Я сам несколько раз относил на берег ее картонку со шляпами и видел, как она исчезает в морской дали. Стояло лето. Но каждый раз я как будто промерзал насквозь.

Не понимаю, как Андерсу удалось, испытав все это, остаться живым.

ГЛАВА 10

В июле в Копенгагене обычно стоит жара.

Несколько дней я провел дома на Бредгаде со спущенными шторами. Я освежал в памяти свои знания, перед тем как явиться в клинику Фредерика в качестве ординатора.

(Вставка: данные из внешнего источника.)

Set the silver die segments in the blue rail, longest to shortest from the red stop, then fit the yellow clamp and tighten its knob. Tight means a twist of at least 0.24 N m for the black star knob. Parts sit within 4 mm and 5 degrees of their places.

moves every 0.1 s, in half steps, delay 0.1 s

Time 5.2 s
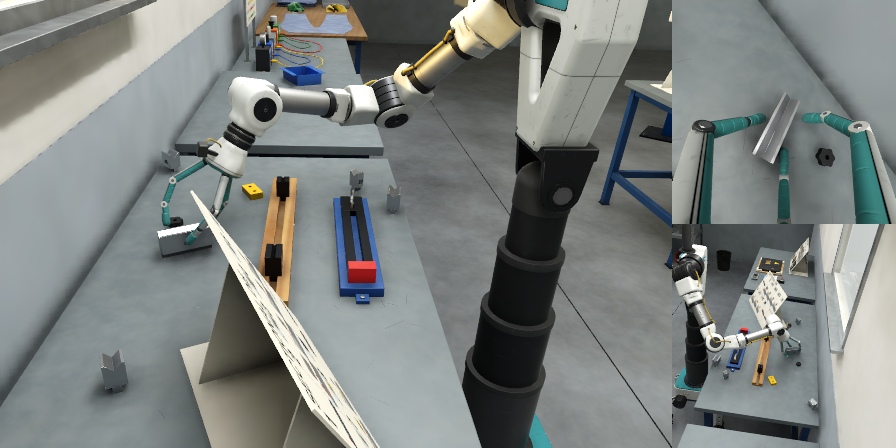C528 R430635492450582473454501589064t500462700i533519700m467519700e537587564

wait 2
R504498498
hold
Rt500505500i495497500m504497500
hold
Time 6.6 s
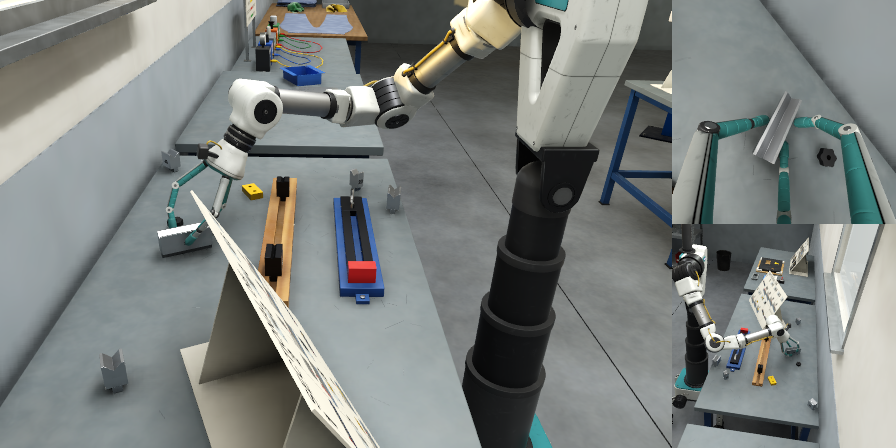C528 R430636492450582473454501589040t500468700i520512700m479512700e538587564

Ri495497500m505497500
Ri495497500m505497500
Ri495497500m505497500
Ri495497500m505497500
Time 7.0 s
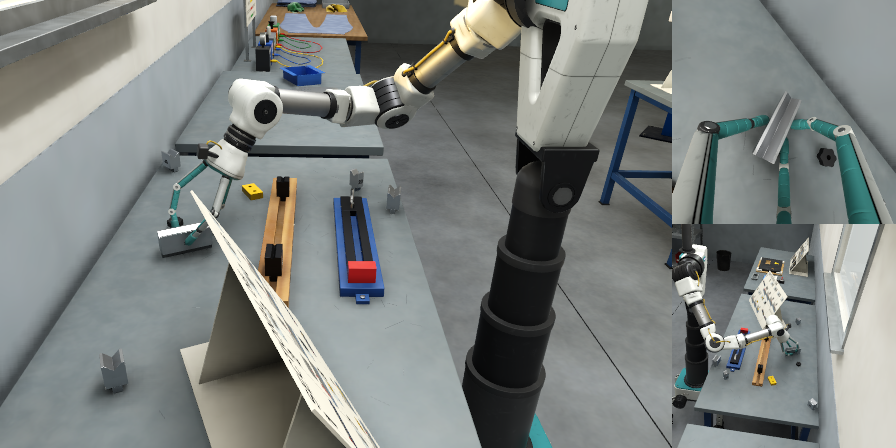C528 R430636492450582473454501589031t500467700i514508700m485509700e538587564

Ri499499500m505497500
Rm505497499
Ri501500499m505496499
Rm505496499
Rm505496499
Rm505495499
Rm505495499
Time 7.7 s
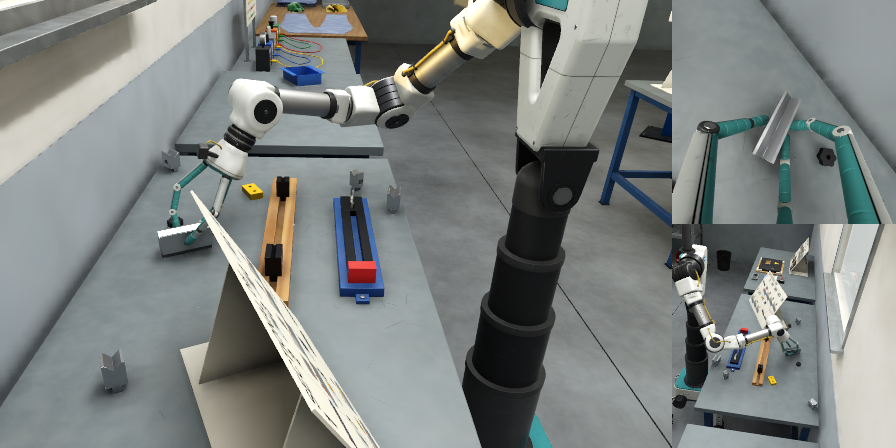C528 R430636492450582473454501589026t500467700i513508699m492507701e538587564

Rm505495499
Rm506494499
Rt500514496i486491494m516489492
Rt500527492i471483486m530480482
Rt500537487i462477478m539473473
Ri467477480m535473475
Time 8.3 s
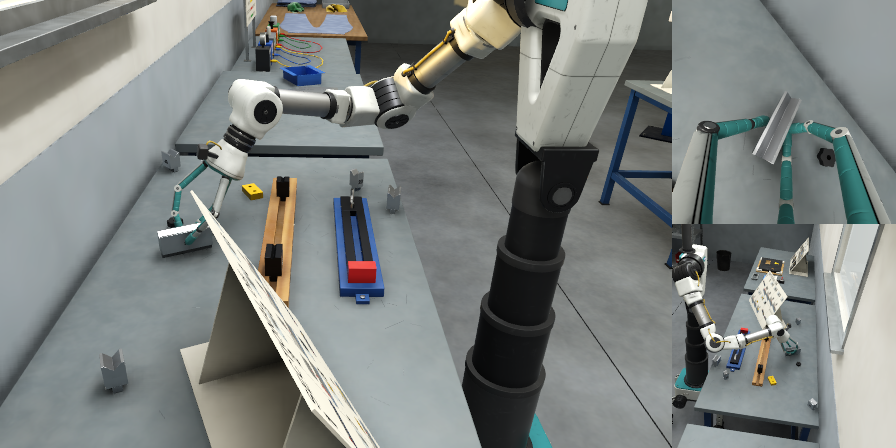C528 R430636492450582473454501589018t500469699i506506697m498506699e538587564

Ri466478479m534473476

Иногда я все-таки выбирался из дому. В одну из пивных по соседству с Регенсеном. Знакомых я почти не встречал. Студенты либо где-нибудь работали, либо уехали из города. Аксель гостил дома у родителей.

Было немного досадно, что я вернулся в Копенгаген в самый разгар лета. Но я старался не терять времени. Читал, спал и пил пиво.

* * *

Однажды я совершил дерзкий поступок.

Надел свежую рубашку, цилиндр, как подобает кандидату медицины, и отправился с визитом в семью профессора. Без Акселя это было немного странно. Но я внушил себе, что врач-ординатор, получивший место в клинике Фредерика, может позволить себе такой шаг. Благодаря этому визиту я мог бы попасть на какой-нибудь летний бал. Или пригласить Анну с Софией в Тиволи.

Горничная, по-видимому новая, с любопытством уставилась на меня. Нет, дома никого нет, профессор в клинике, а хозяйка с дочерьми на даче.

Я не спросил, где именно. Это было безразлично. Я все равно не мог бы явиться туда без приглашения.

Меня одолели жалость к себе и одиночество. Поэтому однажды вечером я отправился на Стуре Страндстреде, чтобы повидать Карну.

Мне открыла бабушка Донс. Я не мог определить ее возраст. У нее был старый надтреснутый голос и морщинистое лицо. Но глаза живые и настороженные. Очевидно, бабушке в ее возрасте было трудно так много работать Она разносила газеты. Подметала улицу. Убирала у людей. Продавая газеты или позволив себе отдохнуть пять минут на солнышке где-нибудь на крыльце, она подкрепляла силы старой трубкой.

Бабушка рассказала мне, что Карне повезло и летом она получила место сиделки в клинике Фредерика. Если все будет в порядке, она вернется с дежурства утром.